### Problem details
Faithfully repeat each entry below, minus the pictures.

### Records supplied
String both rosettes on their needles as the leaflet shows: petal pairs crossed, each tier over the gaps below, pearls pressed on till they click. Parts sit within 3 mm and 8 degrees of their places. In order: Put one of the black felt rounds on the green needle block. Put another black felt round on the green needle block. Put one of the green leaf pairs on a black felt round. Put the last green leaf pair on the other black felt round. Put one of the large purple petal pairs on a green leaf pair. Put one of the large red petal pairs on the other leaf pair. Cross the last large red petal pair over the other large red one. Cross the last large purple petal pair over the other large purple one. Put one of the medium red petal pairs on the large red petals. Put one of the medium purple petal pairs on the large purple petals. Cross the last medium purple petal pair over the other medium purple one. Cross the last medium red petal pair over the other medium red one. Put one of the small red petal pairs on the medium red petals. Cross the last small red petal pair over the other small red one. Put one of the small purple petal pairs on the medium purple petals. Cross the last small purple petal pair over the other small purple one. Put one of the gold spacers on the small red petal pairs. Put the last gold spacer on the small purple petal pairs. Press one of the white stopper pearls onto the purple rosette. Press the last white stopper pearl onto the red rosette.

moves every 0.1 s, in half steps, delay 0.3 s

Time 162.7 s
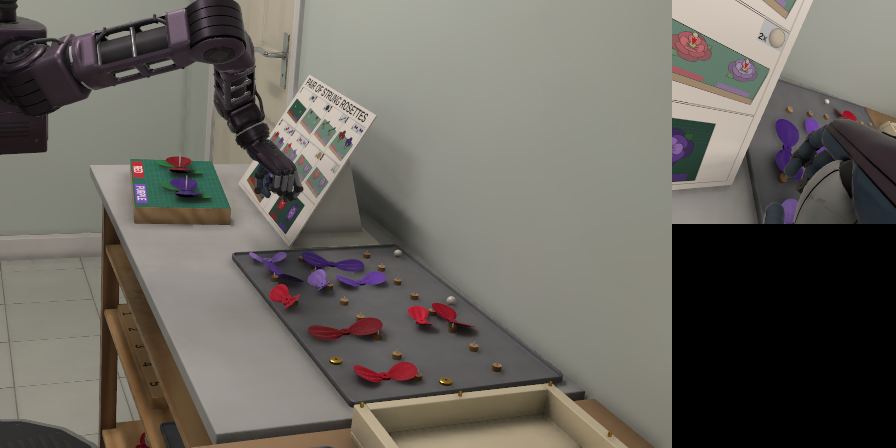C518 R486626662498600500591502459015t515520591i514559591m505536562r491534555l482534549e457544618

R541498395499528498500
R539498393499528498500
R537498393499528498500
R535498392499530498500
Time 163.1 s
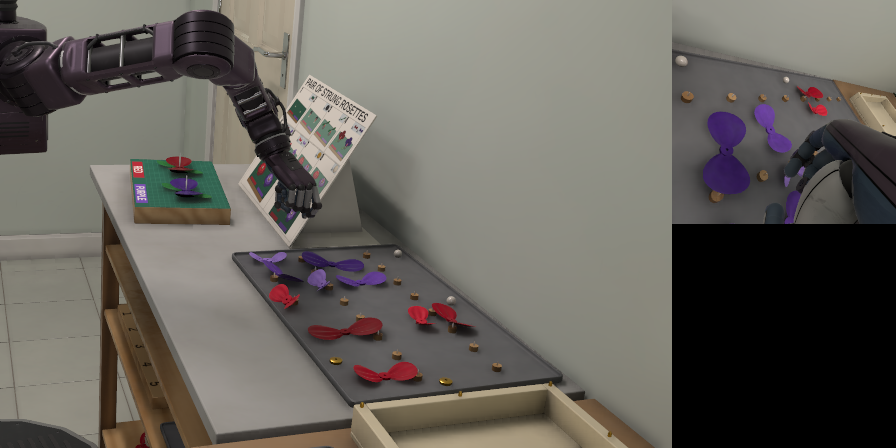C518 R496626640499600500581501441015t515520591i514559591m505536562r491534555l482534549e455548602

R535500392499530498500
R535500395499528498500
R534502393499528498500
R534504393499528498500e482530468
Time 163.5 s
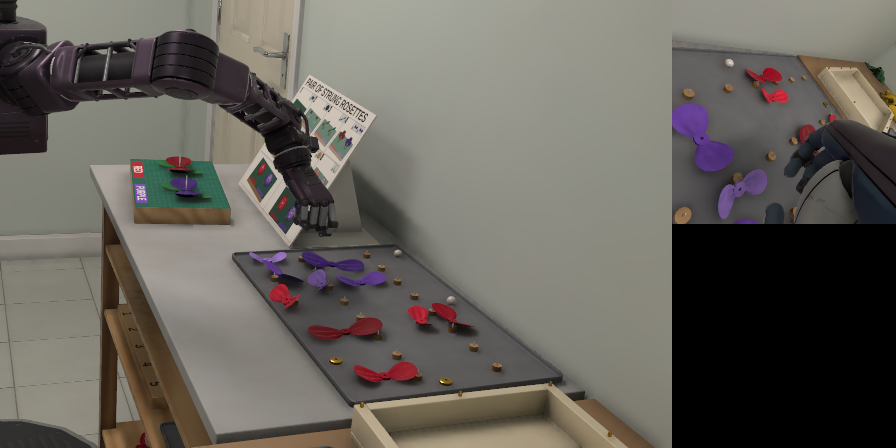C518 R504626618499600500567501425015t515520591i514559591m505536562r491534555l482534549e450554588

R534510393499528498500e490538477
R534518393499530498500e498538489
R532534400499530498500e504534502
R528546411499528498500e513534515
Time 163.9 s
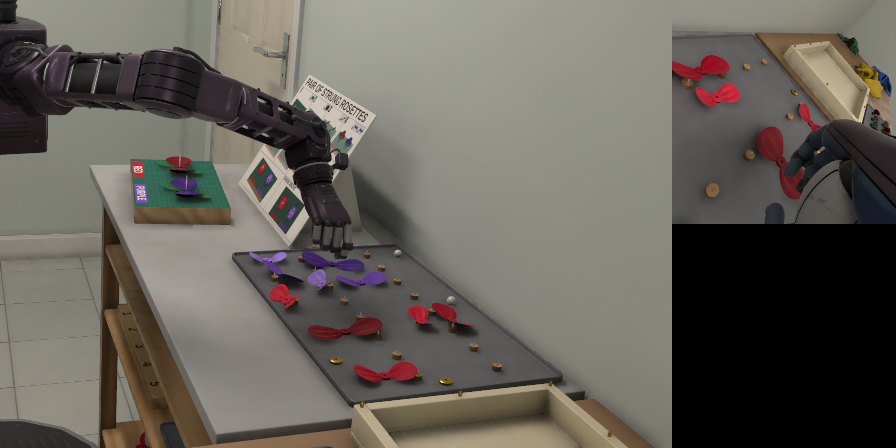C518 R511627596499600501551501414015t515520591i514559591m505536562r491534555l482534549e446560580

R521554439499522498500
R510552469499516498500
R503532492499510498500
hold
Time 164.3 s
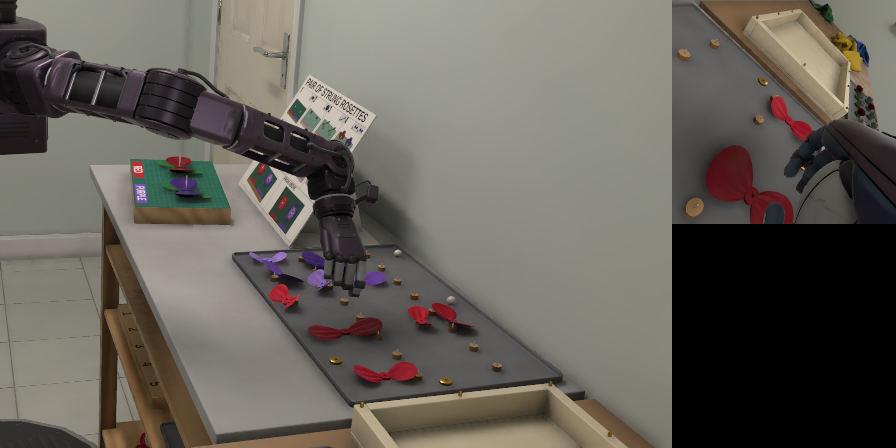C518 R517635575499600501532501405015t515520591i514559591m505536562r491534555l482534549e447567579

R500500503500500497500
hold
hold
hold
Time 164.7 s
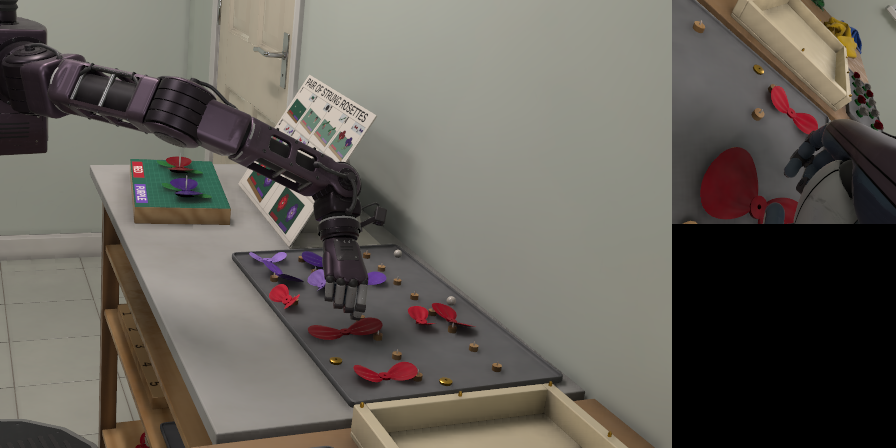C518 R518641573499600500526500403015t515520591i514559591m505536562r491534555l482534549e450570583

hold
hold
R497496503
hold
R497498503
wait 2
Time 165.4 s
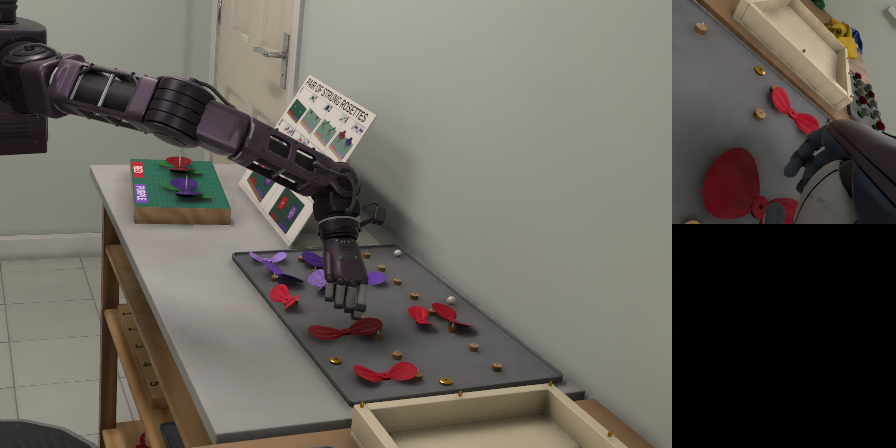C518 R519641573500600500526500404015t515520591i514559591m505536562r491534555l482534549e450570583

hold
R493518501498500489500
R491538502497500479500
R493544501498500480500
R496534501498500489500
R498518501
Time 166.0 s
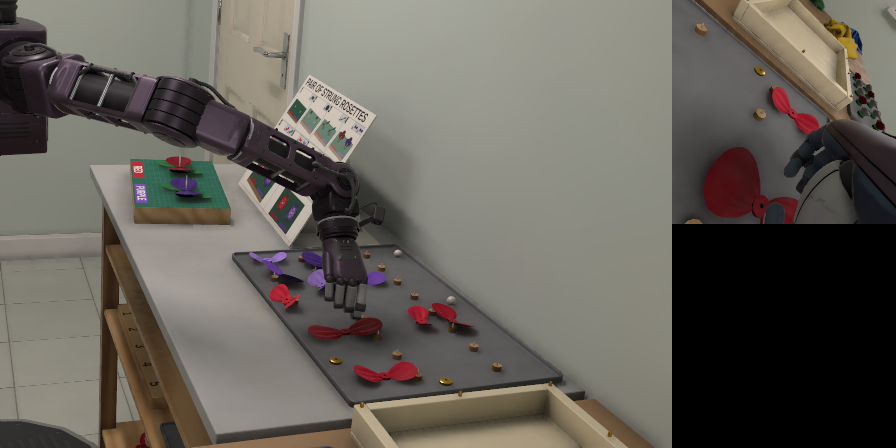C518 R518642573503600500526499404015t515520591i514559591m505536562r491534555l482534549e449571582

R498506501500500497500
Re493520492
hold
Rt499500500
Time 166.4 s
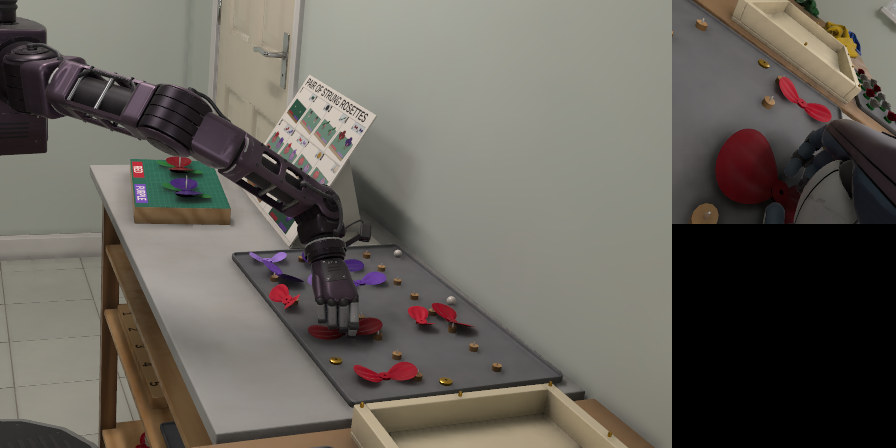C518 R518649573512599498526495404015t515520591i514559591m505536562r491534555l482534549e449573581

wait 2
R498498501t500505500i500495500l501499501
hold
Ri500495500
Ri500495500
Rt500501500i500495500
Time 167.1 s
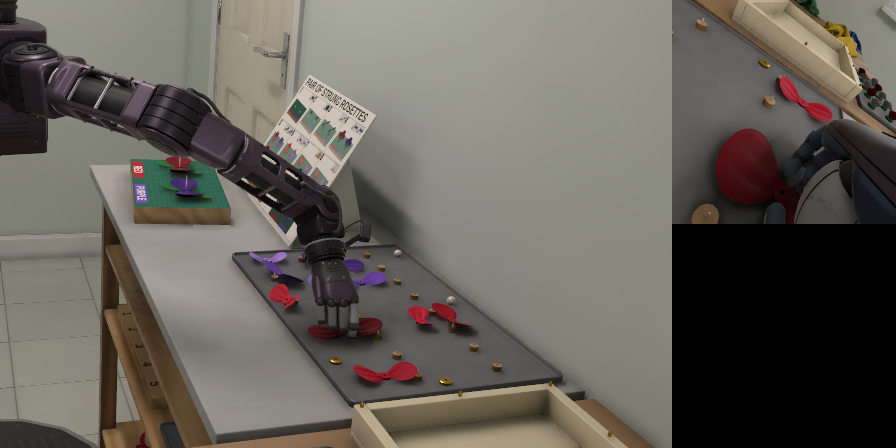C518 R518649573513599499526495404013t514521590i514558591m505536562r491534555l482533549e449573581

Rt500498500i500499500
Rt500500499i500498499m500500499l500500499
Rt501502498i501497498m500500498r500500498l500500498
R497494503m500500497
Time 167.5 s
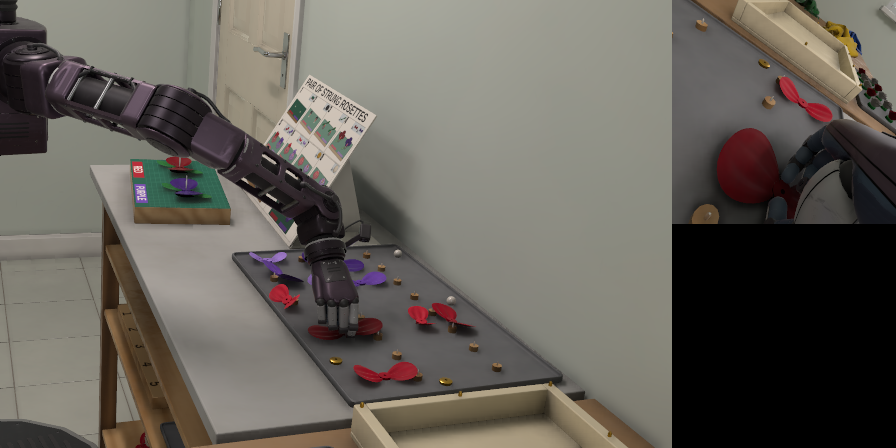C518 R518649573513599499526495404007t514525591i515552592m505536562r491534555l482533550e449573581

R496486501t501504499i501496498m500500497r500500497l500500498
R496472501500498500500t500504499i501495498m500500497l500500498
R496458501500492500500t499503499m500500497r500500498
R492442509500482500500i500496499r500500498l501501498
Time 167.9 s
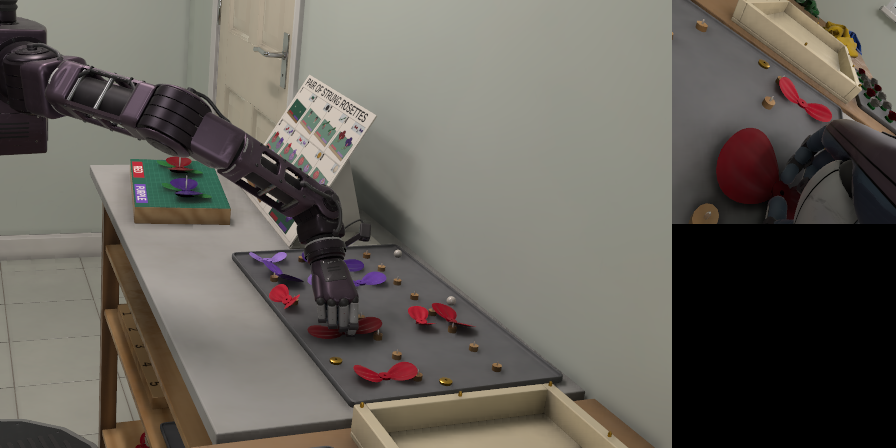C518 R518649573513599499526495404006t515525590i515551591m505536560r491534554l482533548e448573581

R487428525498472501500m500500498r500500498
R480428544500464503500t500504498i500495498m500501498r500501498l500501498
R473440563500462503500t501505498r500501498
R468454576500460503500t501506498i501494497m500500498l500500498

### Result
String both rosettes on their needles as the leaflet shows: petal pairs crossed, each tier over the gaps below, pearls pressed on till they click. Parts sit within 3 mm and 8 degrees of their places. In order: Put one of the black felt rounds on the green needle block. Put another black felt round on the green needle block. Put one of the green leaf pairs on a black felt round. Put the last green leaf pair on the other black felt round. Put one of the large purple petal pairs on a green leaf pair. Put one of the large red petal pairs on the other leaf pair. Cross the last large red petal pair over the other large red one. Cross the last large purple petal pair over the other large purple one. Put one of the medium red petal pairs on the large red petals. Put one of the medium purple petal pairs on the large purple petals. Cross the last medium purple petal pair over the other medium purple one. Cross the last medium red petal pair over the other medium red one. Put one of the small red petal pairs on the medium red petals. Cross the last small red petal pair over the other small red one. Put one of the small purple petal pairs on the medium purple petals. Cross the last small purple petal pair over the other small purple one. Put one of the gold spacers on the small red petal pairs. Put the last gold spacer on the small purple petal pairs. Press one of the white stopper pearls onto the purple rosette. Press the last white stopper pearl onto the red rosette.

moves every 0.1 s, in half steps, delay 0.3 s

Time 162.7 s
C518 R486626662498600500591502459015t515520591i514559591m505536562r491534555l482534549e457544618

R541498395499528498500
R539498393499528498500
R537498393499528498500
R535498392499530498500
Time 163.1 s
C518 R496626640499600500581501441015t515520591i514559591m505536562r491534555l482534549e455548602

R535500392499530498500
R535500395499528498500
R534502393499528498500
R534504393499528498500e482530468
Time 163.5 s
C518 R504626618499600500567501425015t515520591i514559591m505536562r491534555l482534549e450554588

R534510393499528498500e490538477
R534518393499530498500e498538489
R532534400499530498500e504534502
R528546411499528498500e513534515
Time 163.9 s
C518 R511627596499600501551501414015t515520591i514559591m505536562r491534555l482534549e446560580

R521554439499522498500
R510552469499516498500
R503532492499510498500
hold
Time 164.3 s
C518 R517635575499600501532501405015t515520591i514559591m505536562r491534555l482534549e447567579

R500500503500500497500
hold
hold
hold
Time 164.7 s
C518 R518641573499600500526500403015t515520591i514559591m505536562r491534555l482534549e450570583

hold
hold
R497496503
hold
R497498503
wait 2
Time 165.4 s
C518 R519641573500600500526500404015t515520591i514559591m505536562r491534555l482534549e450570583

hold
R493518501498500489500
R491538502497500479500
R493544501498500480500
R496534501498500489500
R498518501
Time 166.0 s
C518 R518642573503600500526499404015t515520591i514559591m505536562r491534555l482534549e449571582

R498506501500500497500
Re493520492
hold
Rt499500500
Time 166.4 s
C518 R518649573512599498526495404015t515520591i514559591m505536562r491534555l482534549e449573581

wait 2
R498498501t500505500i500495500l501499501
hold
Ri500495500
Ri500495500
Rt500501500i500495500
Time 167.1 s
C518 R518649573513599499526495404013t514521590i514558591m505536562r491534555l482533549e449573581

Rt500498500i500499500
Rt500500499i500498499m500500499l500500499
Rt501502498i501497498m500500498r500500498l500500498
R497494503m500500497
Time 167.5 s
C518 R518649573513599499526495404007t514525591i515552592m505536562r491534555l482533550e449573581

R496486501t501504499i501496498m500500497r500500497l500500498
R496472501500498500500t500504499i501495498m500500497l500500498
R496458501500492500500t499503499m500500497r500500498
R492442509500482500500i500496499r500500498l501501498
Time 167.9 s
C518 R518649573513599499526495404006t515525590i515551591m505536560r491534554l482533548e448573581

R487428525498472501500m500500498r500500498
R480428544500464503500t500504498i500495498m500501498r500501498l500501498
R473440563500462503500t501505498r500501498
R468454576500460503500t501506498i501494497m500500498l500500498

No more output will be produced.